I tilt my head. “That’s really sweet, Kenz. I couldn’t possibly—”

She holds up a hand. “You didn’t ask, I’m offering, and I mean it.”

“I wasn’t going to say that I couldn’t possibly ask you that. I was going to say I couldn’t possibly stay with you when you have two kids whose combined ages total five.”

She laughs. “You know our guest room is the casita, right?”

I’ve been to their house, and they have a little pseudo-apartment attached at the front of their house that has a completely separate entrance from the main house.

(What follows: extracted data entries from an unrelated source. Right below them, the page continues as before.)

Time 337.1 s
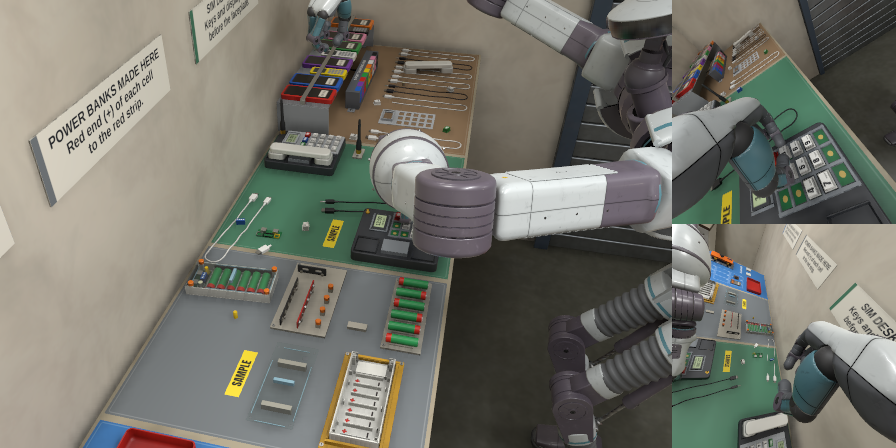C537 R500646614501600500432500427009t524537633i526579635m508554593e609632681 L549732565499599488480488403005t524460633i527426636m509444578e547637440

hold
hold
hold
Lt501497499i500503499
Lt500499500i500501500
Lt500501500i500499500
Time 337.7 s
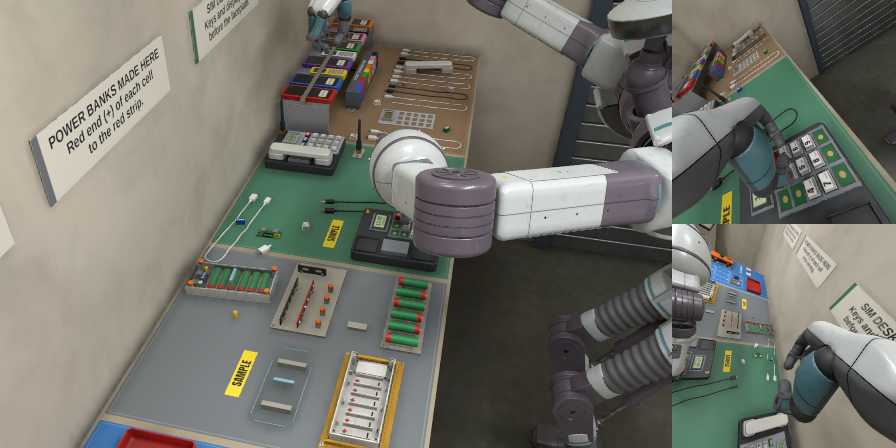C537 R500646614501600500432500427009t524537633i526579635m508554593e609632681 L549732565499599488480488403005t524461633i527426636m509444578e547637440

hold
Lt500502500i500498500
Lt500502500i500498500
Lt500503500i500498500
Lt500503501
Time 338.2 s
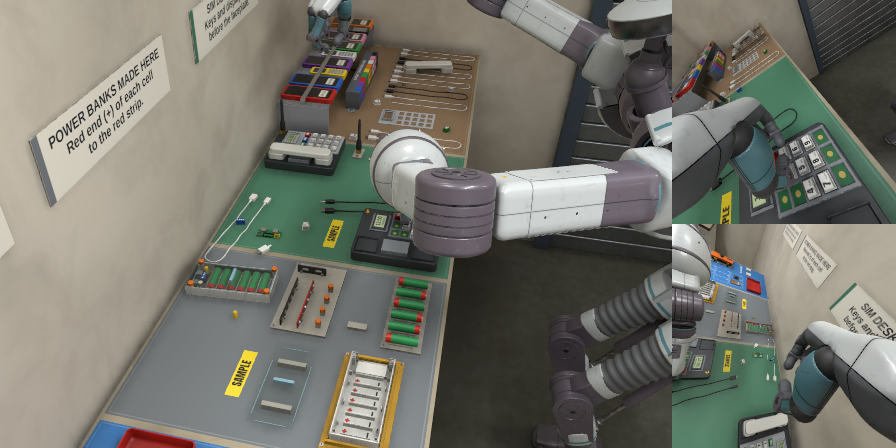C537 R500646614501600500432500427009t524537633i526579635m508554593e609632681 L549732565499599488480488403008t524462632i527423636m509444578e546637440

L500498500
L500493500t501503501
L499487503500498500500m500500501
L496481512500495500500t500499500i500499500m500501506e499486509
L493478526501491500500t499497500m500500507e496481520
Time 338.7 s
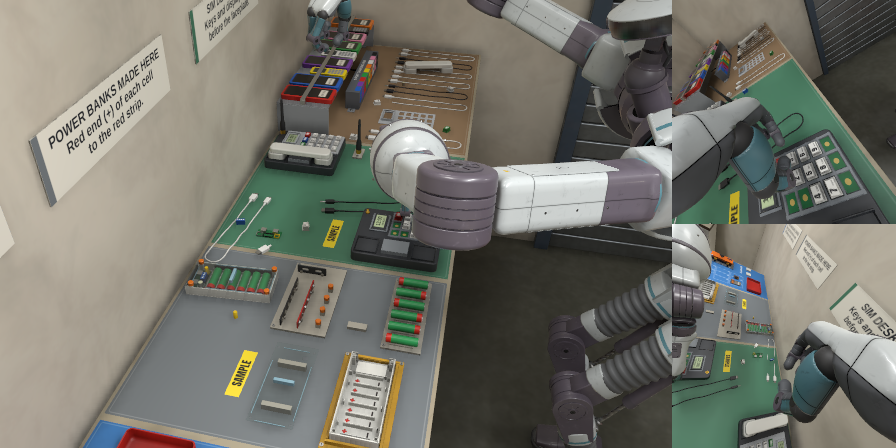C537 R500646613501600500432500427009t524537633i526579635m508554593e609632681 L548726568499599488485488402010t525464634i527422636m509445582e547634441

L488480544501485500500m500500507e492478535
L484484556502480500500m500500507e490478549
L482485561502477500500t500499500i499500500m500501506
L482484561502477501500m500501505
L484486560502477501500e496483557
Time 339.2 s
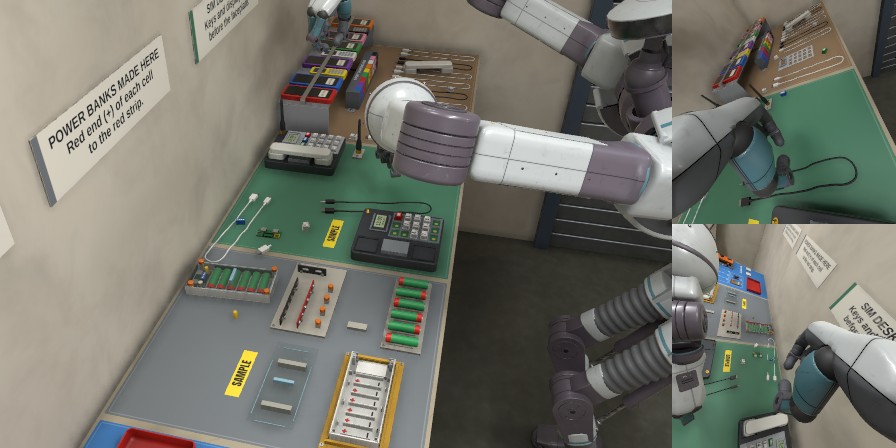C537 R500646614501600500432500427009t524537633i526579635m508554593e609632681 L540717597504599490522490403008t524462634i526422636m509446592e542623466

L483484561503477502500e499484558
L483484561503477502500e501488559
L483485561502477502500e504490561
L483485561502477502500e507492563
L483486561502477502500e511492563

“Then you have yourself a deal. I need to wrap up some details on the Brown-Mayfair wedding and then I’m heading out of town for a few days. Is it okay if I start hauling stuff over this evening and stay until I leave for my trip?”

“Absolutely.” She nods resolutely.

“Don’t you need to check in with Cody?” I ask, referring to her husband.

She shakes her head. “He once invited his brother to stay with us for a couple months without running it by me. Said brother listened to death metal on full blast at three in the morning when I had a newborn. It may be soundproof, but it’s not idiot-proof.”

I giggle. “I promise to keep my death metal at a reasonable volume after eight PM.”

“Seven,” she says, pursing her lips.

“Deal. And can you handle things here while I’m out of town?”

“Of course. Whatever you need, you know I’m on it.”

I know she is. She’s the best, and she could run Barker Weddings on her own at this point.

“Thanks,” I murmur.

She nods. “I need to go get dinner started, but just text me when you’re on your way, and we can talk more tonight, okay?”

I nod. “You’re the best assistant and friend I could ever ask for.”

She grins. “Back at you.”

She heads out, and I flip from looking for somewhere to live to somewhere to store my stuff while I’m in my starting over era.